Rogoff has suggested we call this period the "Great Contraction" in order to distinguish it from more normal recessions. You may or may not like the name, but consider this: When we talk about double-dip recessions, that implies, as the National Bureau of Economic Research has said, that the recession ended in summer 2009, and we've been recovering ever since. The Great Contraction, conversely, suggests we have been, and remain, mired in an ongoing financial crisis. Which better describes the economy you see?,
Comments
I agree that we shouldn't view what has happened as a standard recession. But I also don't think it is accurate to see it entirely as a "financial crisis".
Sure people are digging out of debt. And sure, over time, people might start building up more credit card and mortgage debt again as they regain a bit of "confidence". Consumption and real estate will rebound. But I wouldn't count on the old levels of household debt debt coming back. And even if they do, that is really not a good thing since excessive household debt was a major contributing cause to both the blowing up and popping of the financial bubble that precipitated this crisis. If we reinflate the credit bubble and don't address the structural pathologies that produced the bubble in the first place, we'll just get another rapid crash.

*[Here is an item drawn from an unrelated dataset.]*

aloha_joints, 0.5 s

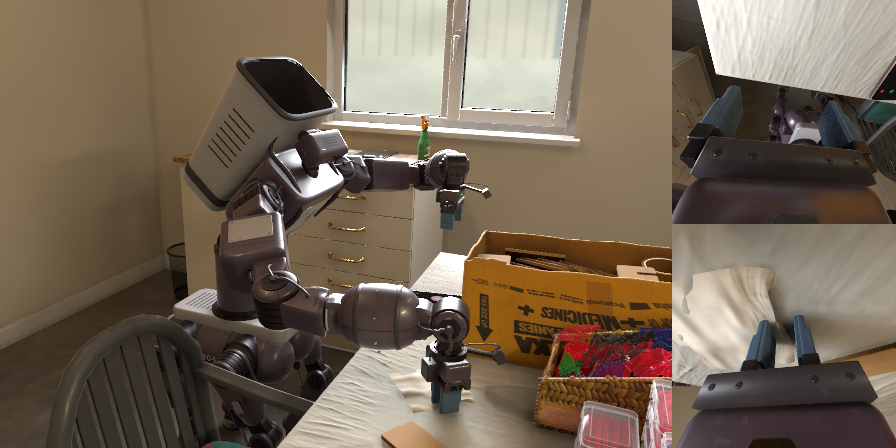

The fact is that we have had a widening income gap in this country, and it is finally catching up with our overall economic health. The affluent have appropriated and extracted so much from everyone else, through a long-term pattern of holding bottom-half incomes flat while encouraging surges in short-term material affluence through the piling on of debt, that the ordinary American no longer has sufficient income to spend at levels that can sustain the income and lifestyle of their more affluent fellow-countrymen in the manner to which the latter have become accustomed. The long-term solution to this problem cannot consist in encouraging income-strapped Americans to pile on more debt. That racket has become unsustainable and has come unwound.
To say we are in the midst of a financial crisis suggests that people are eager to acquire credit and borrow a lot more, but cannot get the credit they need. But most people can still get credit cards, can't they? They don't want that much more credit because they finally learned the hard way that they no longer have income levels that sustainably support the heavy debt loads they used to take on.
Those who have plenty of money see the problem as a frustrating reluctance on the part of ordinary Americans to borrow the money of the affluent, and indenture themselves to the affluent. The monied are eager to start sucking more fees, interest payments and rents out of everyone else again, in exchange for providing the short-term cash flow necessary for ordinary people to buy the stuff that is sold by the companies that are also owned by the affluent. But ordinary Americans don't need more credit; they need more income.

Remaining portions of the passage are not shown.